Wright also considered whether CGA is likely to succeed on its claims that the ordinance violates the Equal Protection Clauses of the U.S. and California constitutions.
Laws alleged to violate the clause are generally reviewed by courts under one of three levels of scrutiny: strict scrutiny, intermediate scrutiny, or rational basis review.
In a virtual hearing Tuesday, Tarantino argued the ordinance would fail under both strict scrutiny and rational basis tests.
Wright disagreed, finding he need not analyze the ordinance under strict scrutiny because regulating wages and employment conditions lies within the city’s power.
Wright declined to rule on whether the ordinance violates the contract clause of the U.S. Constitution but wrote that the court doesn’t need to apply strict scrutiny simply because the Constitution contains the clause.
Attorneys for CGA argued the ordinance fails rational basis review because the city unfairly targeted grocery stores that were struggling financially and where data allegedly showed only a mildly elevated mortality risk compared to other workplaces.
Wright found this CGA argument is also likely to fail.
“This is not convincing either, as a mildly elevated mortality risk is still an elevated mortality risk, and the city could have rationally decided to compensate grocery workers for taking on such risk by showing up for work,” Wright wrote. “Moreover, a legislative choice is not subject to courtroom fact-finding and may be based on rational speculation unsupported by evidence or empirical data.”
In a statement, a representative for the city of Long Beach said it was pleased with the ruling.
“The ordinance is allowed to remain in place and will ensure that grocery store workers receive fair compensation for the risks they face providing essential services during the Covid-19 pandemic,” the statement said.

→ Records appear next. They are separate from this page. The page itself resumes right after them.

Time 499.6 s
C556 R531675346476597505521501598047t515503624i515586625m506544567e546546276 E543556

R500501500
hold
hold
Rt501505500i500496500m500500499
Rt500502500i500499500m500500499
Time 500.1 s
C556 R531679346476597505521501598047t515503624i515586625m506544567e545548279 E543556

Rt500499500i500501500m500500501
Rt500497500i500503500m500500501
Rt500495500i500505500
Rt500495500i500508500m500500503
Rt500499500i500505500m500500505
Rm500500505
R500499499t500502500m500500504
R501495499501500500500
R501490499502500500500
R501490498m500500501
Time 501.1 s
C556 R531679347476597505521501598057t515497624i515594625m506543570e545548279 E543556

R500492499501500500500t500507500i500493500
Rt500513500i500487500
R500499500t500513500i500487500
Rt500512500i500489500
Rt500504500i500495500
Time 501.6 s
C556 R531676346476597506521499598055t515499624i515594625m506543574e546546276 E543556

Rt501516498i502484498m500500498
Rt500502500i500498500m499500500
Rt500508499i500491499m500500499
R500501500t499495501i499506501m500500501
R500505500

Ron Fong, president & CEO of the CGA, said his group was disappointed by the ruling but attempted to see the silver lining.

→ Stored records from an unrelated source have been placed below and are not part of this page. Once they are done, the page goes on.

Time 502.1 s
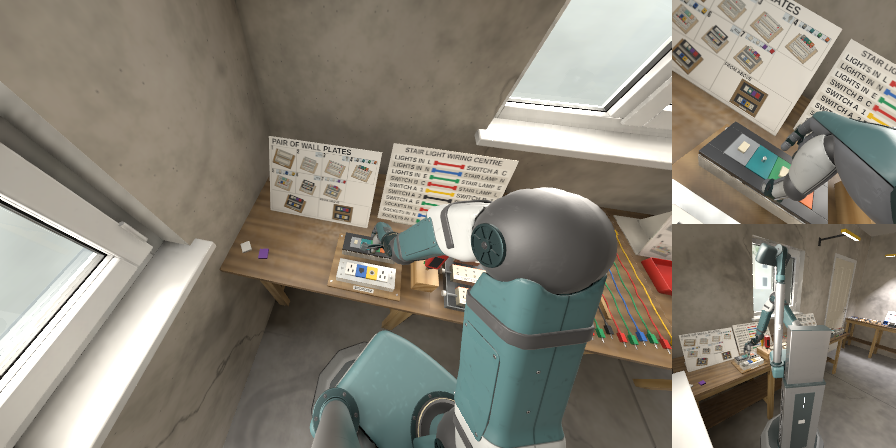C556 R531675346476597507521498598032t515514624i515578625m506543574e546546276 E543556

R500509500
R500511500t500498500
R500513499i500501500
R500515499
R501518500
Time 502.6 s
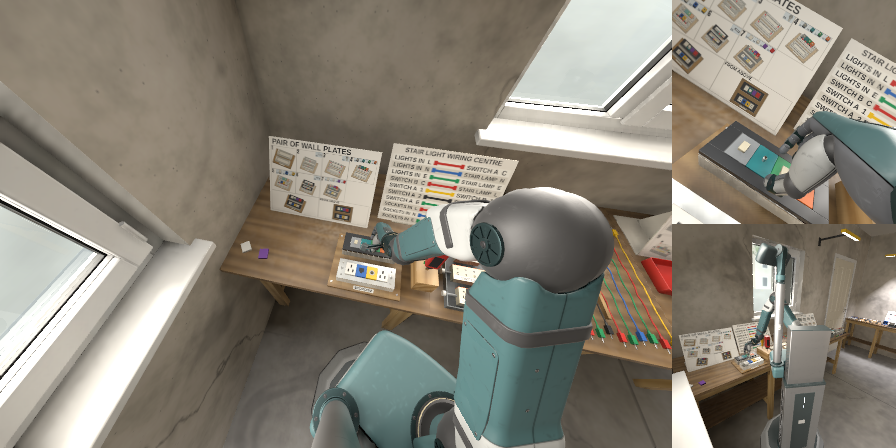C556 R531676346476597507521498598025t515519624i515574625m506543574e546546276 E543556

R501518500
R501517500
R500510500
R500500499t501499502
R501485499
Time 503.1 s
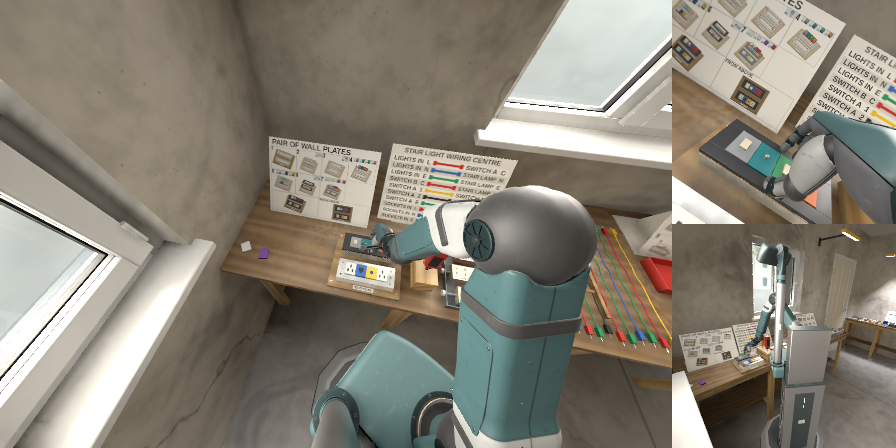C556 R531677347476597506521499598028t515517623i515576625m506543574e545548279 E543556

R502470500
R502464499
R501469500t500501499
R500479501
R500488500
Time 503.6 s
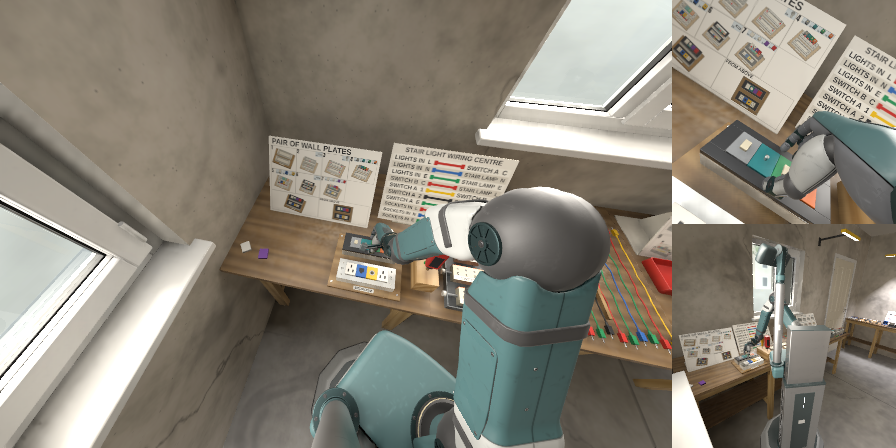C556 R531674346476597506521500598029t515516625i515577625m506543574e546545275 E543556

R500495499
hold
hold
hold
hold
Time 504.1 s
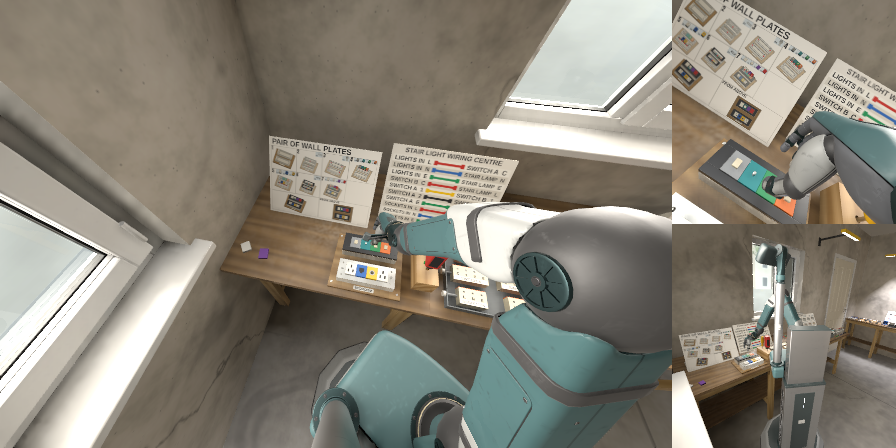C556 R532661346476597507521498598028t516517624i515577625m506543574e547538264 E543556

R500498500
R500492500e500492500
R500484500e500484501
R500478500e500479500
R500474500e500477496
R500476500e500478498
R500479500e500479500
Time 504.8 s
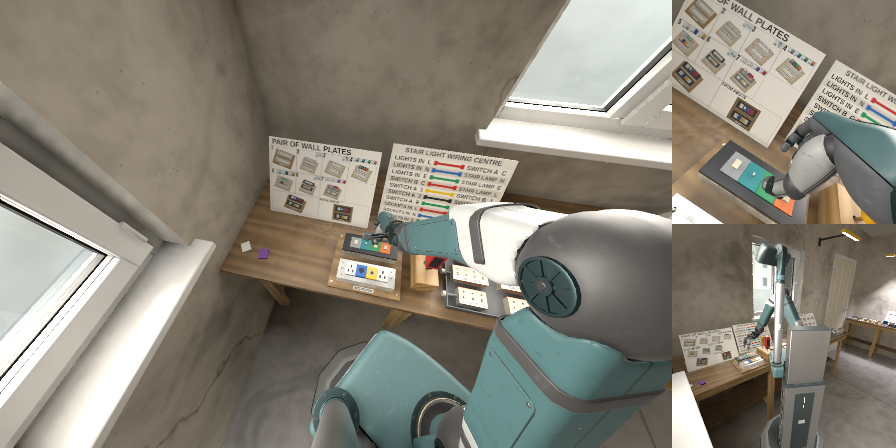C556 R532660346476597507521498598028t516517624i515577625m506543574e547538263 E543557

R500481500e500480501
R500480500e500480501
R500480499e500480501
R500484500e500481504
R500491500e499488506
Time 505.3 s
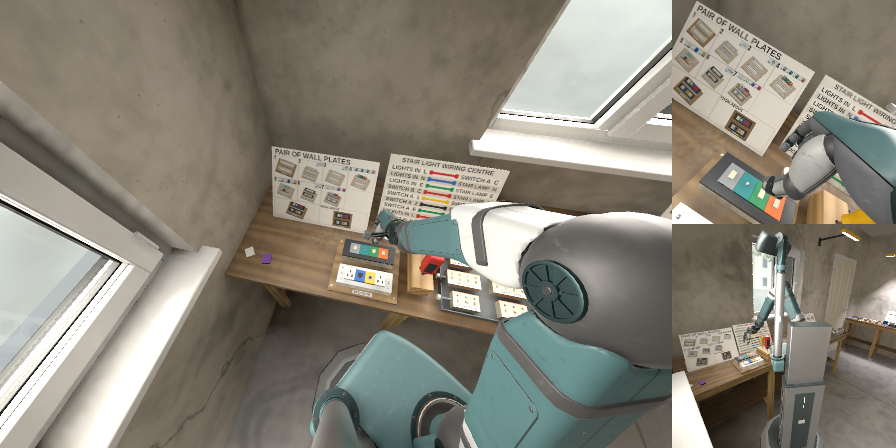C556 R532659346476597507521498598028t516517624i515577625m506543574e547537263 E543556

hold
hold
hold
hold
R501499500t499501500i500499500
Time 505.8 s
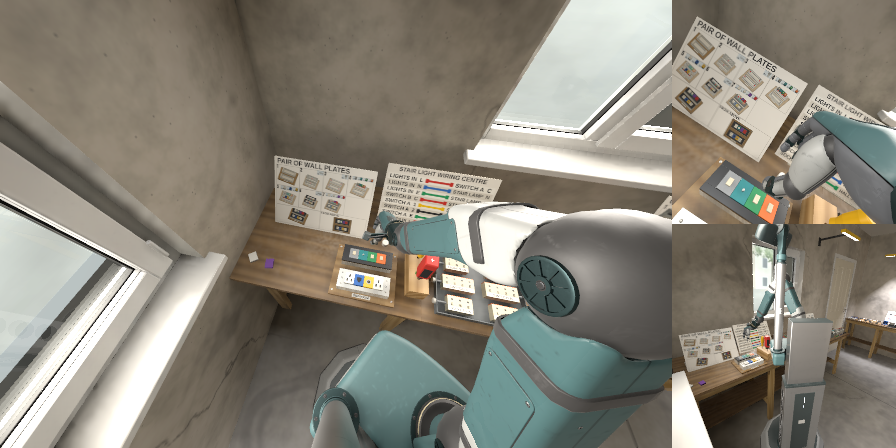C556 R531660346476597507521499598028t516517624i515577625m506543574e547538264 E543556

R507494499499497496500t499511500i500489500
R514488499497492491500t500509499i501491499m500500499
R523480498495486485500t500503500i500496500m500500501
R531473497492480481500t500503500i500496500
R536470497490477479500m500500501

“The court noted several potentially problematic aspects of the Long Beach ordinance and stated that its decision was limited. We remain confident that these extra pay ordinances will not withstand legal scrutiny," Fong said in a statement. "We intend to appeal this ruling on the preliminary injunction and look forward to presenting our arguments to the Ninth Circuit in the coming weeks."

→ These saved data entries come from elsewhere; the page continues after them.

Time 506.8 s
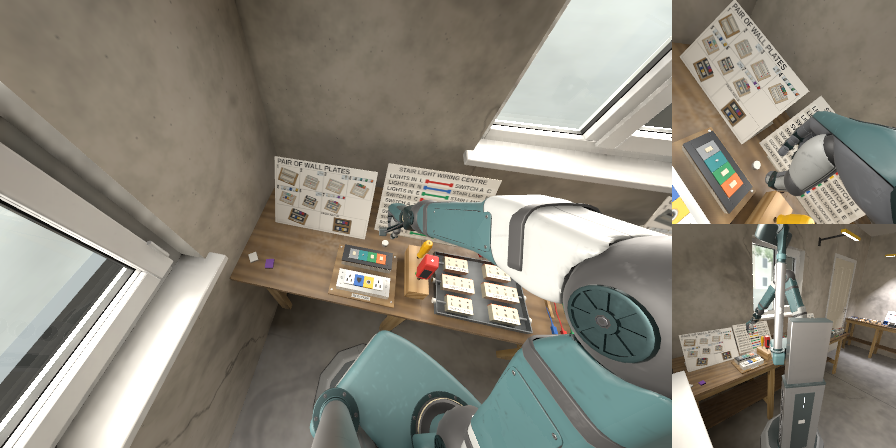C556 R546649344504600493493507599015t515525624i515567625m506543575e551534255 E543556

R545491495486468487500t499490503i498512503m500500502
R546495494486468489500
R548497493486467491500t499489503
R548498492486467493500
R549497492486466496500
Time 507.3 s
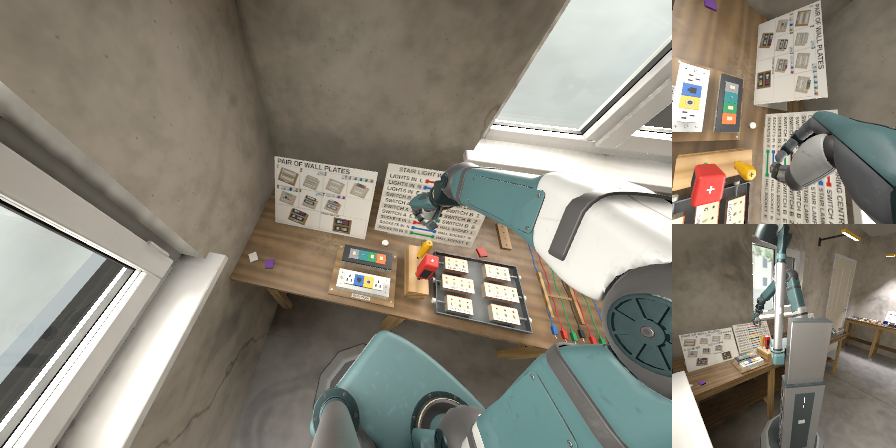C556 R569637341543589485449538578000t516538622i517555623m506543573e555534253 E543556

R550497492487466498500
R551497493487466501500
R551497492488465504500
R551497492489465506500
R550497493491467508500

Fong also noted Judge Wright found the hazard pay mandate "will not make grocery store workers any safer" and "'does not protect or promote public health.'"
John Gomez, a California grocery store worker, responded to the ruling Thursday in a statement shared by United Food and Commercial Workers Western States Council, a union representing grocery workers.
“Grocery workers have worked for almost a year under the daily stress that they could get sick and bring home the virus to their families, maybe even causing a loved ones’ death,” Gomez said. “But today’s ruling, and the fact that four more cities have joined our movement, fills me with hope for the future. Frontline essential workers like me and my co-workers have sacrificed so much to keep the economy running and we deserve to be compensated.”
The ruling comes as five other California cities and counties --- Los Angeles and San Mateo Counties and the cities of LA, Berkeley and Buena Park --- voted for or provisionally approved mandated temporary hazard pay for workers.